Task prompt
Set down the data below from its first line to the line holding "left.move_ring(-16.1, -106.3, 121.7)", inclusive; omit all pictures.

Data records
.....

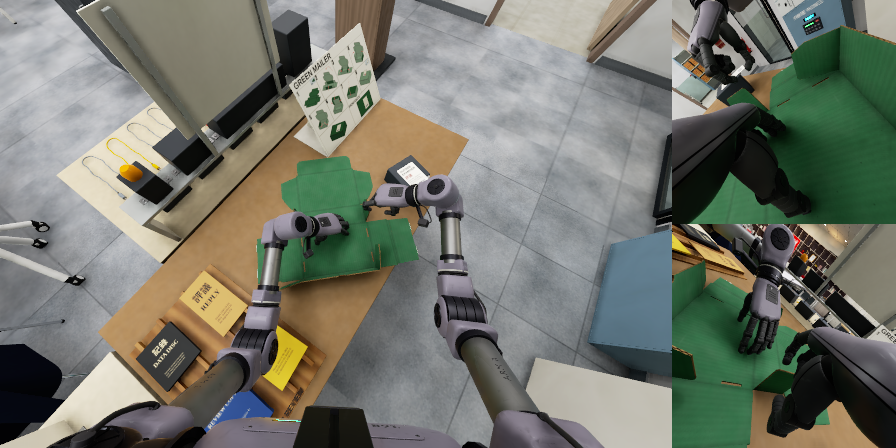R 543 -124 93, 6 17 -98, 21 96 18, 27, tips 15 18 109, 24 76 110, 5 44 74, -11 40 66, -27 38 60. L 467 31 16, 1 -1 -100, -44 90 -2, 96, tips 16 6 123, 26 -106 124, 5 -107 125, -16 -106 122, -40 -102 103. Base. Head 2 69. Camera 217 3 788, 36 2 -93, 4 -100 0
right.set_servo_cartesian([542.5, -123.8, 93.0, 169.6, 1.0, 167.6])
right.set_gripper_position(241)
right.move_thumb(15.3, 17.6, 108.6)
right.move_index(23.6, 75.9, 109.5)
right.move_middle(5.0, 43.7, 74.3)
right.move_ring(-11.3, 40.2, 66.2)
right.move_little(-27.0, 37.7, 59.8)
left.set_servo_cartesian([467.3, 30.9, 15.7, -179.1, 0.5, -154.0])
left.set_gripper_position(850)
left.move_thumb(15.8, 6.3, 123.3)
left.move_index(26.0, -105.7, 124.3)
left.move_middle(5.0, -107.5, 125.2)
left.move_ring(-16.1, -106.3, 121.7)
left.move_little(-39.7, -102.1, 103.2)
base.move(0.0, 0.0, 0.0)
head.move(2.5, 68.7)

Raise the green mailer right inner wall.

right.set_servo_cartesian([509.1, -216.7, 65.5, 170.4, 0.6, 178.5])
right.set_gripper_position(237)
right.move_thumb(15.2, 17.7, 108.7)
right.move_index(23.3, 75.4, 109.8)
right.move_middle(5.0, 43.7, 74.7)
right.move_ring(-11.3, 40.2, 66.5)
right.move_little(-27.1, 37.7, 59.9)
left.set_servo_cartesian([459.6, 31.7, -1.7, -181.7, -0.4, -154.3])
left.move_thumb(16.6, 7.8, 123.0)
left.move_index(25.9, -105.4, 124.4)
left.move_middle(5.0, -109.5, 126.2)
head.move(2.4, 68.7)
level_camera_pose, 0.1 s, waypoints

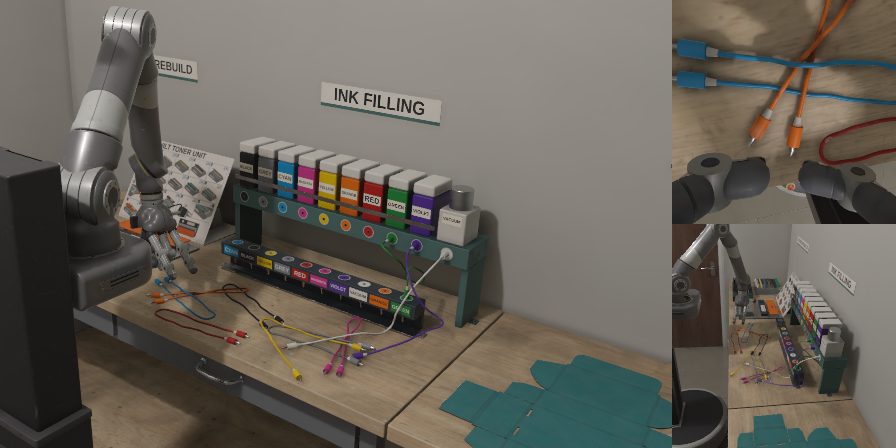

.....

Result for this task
R 543 -124 93, 6 17 -98, 21 96 18, 27, tips 15 18 109, 24 76 110, 5 44 74, -11 40 66, -27 38 60. L 467 31 16, 1 -1 -100, -44 90 -2, 96, tips 16 6 123, 26 -106 124, 5 -107 125, -16 -106 122, -40 -102 103. Base. Head 2 69. Camera 217 3 788, 36 2 -93, 4 -100 0
right.set_servo_cartesian([542.5, -123.8, 93.0, 169.6, 1.0, 167.6])
right.set_gripper_position(241)
right.move_thumb(15.3, 17.6, 108.6)
right.move_index(23.6, 75.9, 109.5)
right.move_middle(5.0, 43.7, 74.3)
right.move_ring(-11.3, 40.2, 66.2)
right.move_little(-27.0, 37.7, 59.8)
left.set_servo_cartesian([467.3, 30.9, 15.7, -179.1, 0.5, -154.0])
left.set_gripper_position(850)
left.move_thumb(15.8, 6.3, 123.3)
left.move_index(26.0, -105.7, 124.3)
left.move_middle(5.0, -107.5, 125.2)
left.move_ring(-16.1, -106.3, 121.7)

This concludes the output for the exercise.